Preoptic area and anterior hypothalamus

Which substances are released by the immune system to increase body temperature and induce fever?

Prandin and histamines

What is the primary mechanism through which certain drugs like cocaine, methamphetamine, and ecstasy increase body temperature?

Limiting heat loss through vasoconstriction

Why is it not recommended to use acetaminophen for hangover relief?
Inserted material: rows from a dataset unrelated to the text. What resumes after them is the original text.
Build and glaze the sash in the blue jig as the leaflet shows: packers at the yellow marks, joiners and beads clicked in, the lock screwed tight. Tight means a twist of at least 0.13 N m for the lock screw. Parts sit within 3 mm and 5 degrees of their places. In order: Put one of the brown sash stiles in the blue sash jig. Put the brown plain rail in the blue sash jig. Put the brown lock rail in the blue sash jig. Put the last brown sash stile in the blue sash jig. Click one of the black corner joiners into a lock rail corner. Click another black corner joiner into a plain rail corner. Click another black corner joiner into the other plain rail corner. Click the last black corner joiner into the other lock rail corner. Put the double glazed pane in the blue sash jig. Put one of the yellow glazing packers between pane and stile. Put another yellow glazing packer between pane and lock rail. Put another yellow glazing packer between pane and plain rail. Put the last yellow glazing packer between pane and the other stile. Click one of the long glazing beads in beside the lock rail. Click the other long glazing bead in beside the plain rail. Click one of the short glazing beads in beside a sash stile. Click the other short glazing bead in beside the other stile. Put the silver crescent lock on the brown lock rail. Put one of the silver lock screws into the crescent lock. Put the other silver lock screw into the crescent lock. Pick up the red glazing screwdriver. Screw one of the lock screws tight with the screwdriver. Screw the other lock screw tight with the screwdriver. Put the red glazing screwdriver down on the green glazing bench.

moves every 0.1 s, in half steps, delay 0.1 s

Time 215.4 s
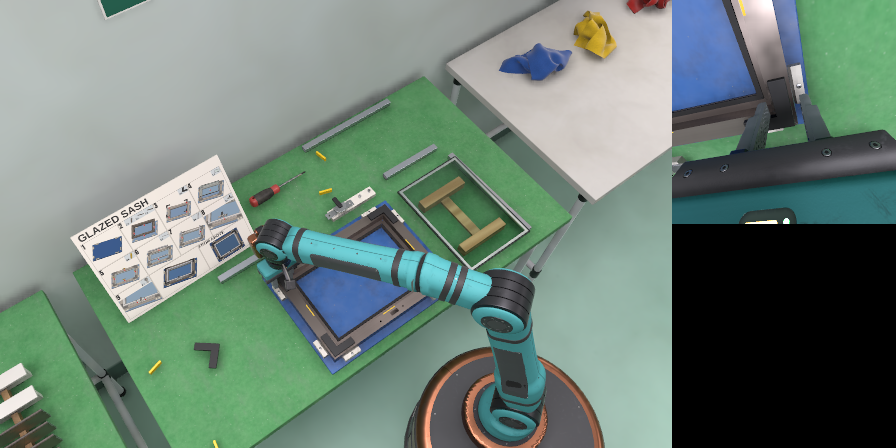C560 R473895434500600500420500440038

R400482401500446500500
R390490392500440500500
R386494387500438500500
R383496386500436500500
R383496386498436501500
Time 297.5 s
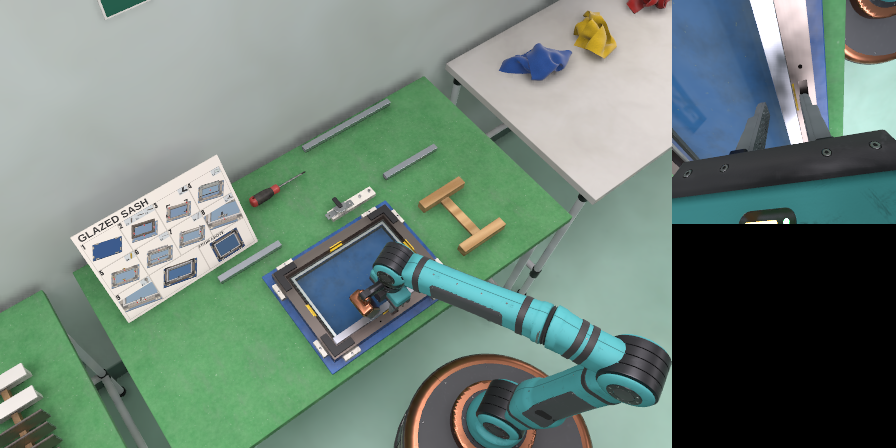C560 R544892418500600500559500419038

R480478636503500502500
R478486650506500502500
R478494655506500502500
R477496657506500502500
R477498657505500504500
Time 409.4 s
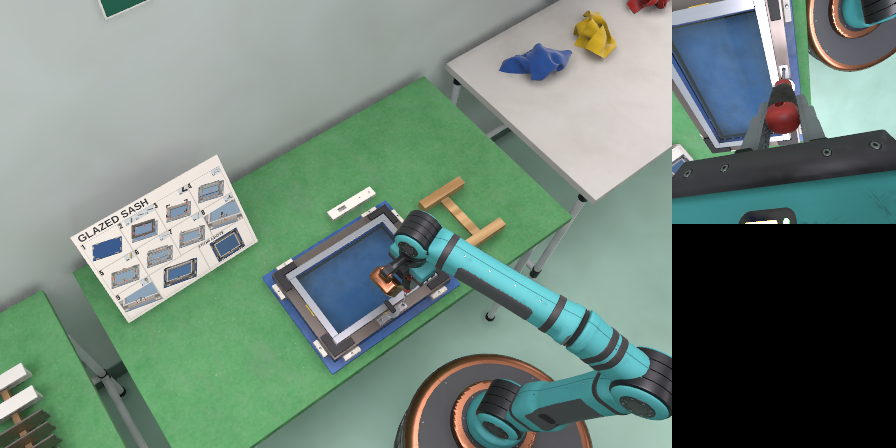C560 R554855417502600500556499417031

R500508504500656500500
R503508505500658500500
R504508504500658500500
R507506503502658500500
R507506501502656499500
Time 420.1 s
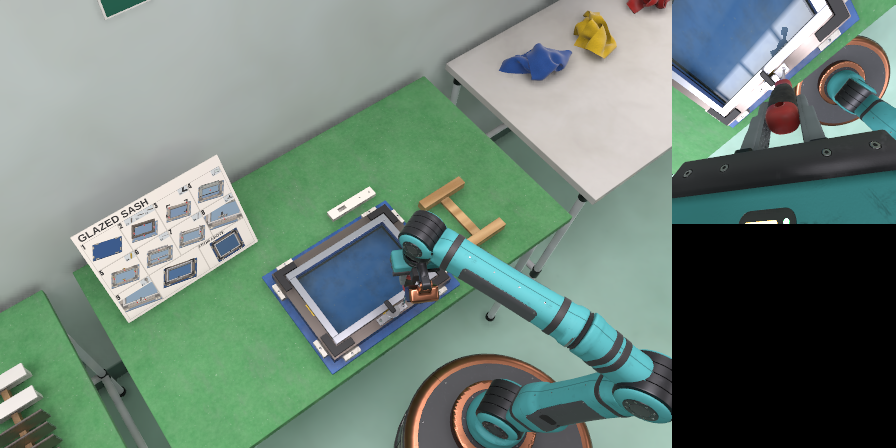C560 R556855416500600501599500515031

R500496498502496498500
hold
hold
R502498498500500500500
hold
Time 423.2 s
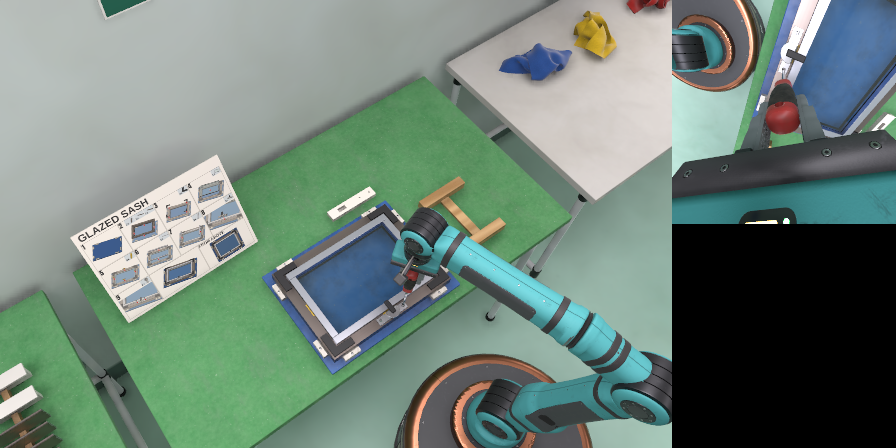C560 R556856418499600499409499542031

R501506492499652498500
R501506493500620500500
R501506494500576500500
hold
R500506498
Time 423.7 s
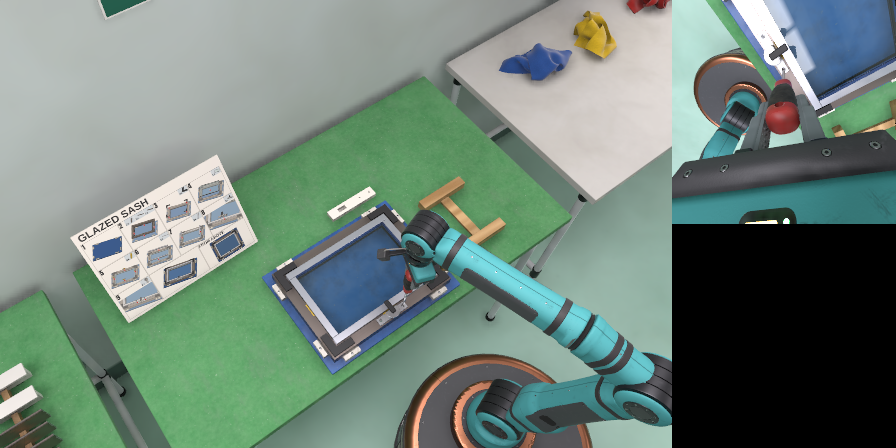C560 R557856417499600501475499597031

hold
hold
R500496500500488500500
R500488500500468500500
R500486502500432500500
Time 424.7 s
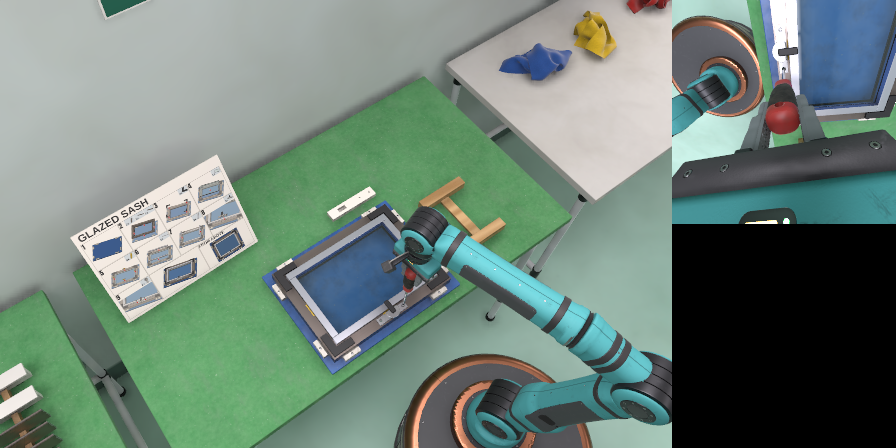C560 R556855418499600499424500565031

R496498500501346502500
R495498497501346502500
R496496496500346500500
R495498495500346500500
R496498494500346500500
It can lead to liver damage

Study Notes

• The lecture series is about internal regulation, with the first part focusing on temperature regulation.
• Homeostasis is the body's attempt to maintain a stable internal environment, while allostasis is the body's adaptive response to changing needs.
• Temperature regulation is vital for normal behavior and survival.
• Homeostasis involves maintaining bodily set points, such as a core temperature of 98.6°F (37°C) for humans.
• Negative feedback mechanisms, like a thermostat, help maintain homeostasis by pushing the body back towards its set point when it goes outside the desired range.
• Allostasis allows for adaptive responses to changing environments and needs.
• Temperature regulation requires twice as much energy as all other bodily functions combined.
• Basal metabolic rate refers to the energy required to maintain bodily functions at rest.
• PMIC (ectothermic) species have body temperatures that match their environment, while homeothermic (endothermic) species maintain a relatively constant body temperature.
• Homeothermic species use internal physiological mechanisms to regulate temperature, including shivering and sweating.
• Factors influencing basal metabolic rate include age, muscle mass, and caloric intake.
• Extreme temperatures, both hot and cold, can pose health risks and impact survival.
• Surviving extreme cold involves adapting to freezing temperatures and preventing dehydration of blood cells.
• Hypothermia symptoms include confusion, clumsiness, and loss of muscle control when core temperature drops below 90°F (32°C).
• Extreme heat can lead to heat exhaustion and heat stroke, requiring rapid cooling to prevent serious health consequences.
• Dehydration and hyponatremia are risks associated with extreme temperatures and require careful monitoring and prevention.
• The preoptic area and anterior hypothalamus are crucial areas for temperature regulation, receiving input from temperature receptors throughout the body and the immune system.
• The immune system releases substances like prandin and histamines to increase body temperature and create a fever.
• Certain drugs, such as cocaine, methamphetamine, and ecstasy, can increase body temperature by increasing metabolism and limiting heat loss through vasoconstriction, potentially leading to brain hypothermia.- Ecstasy can impact the thirst regulation system, leading people to believe they need to drink excessive amounts of water, potentially resulting in hyponatremia.
• Fever is a temperature regulation mechanism triggered by the immune system to combat infections, with a body temperature set point adjusted by the hypothalamus.
• Proinflammatory cytokines released during fever aid in bacterial growth inhibition and increased immune system activity.
• Fever can be harmful if temperatures exceed 103.3°F (39.6°C), especially in adults, with temperatures above 109°F (42.8°C) being life-threatening.
• Anti-pyretic drugs, such as acetaminophen and ibuprofen, are used to decrease fever. They inhibit cyclooxygenase, reducing the production of prostaglandin E2 (PGE2).
• Acetaminophen has stronger effects on fever reduction, while ibuprofen is more effective for inflammation reduction.
• Non-steroidal anti-inflammatory drugs (NSAIDs) like ibuprofen and acetaminophen have varying effects and side effects. Ibuprofen and naproxen have significant gastrointestinal side effects, and acetaminophen has hepatotoxic properties.
• It is not recommended to use acetaminophen for hangover relief, as the liver is already under stress from alcohol consumption.

Description

Explore the concepts of temperature regulation, homeostasis, and adaptive responses to environmental changes in this lecture series. Learn about internal mechanisms, negative feedback, basal metabolic rate, and the impact of extreme temperatures on health and survival.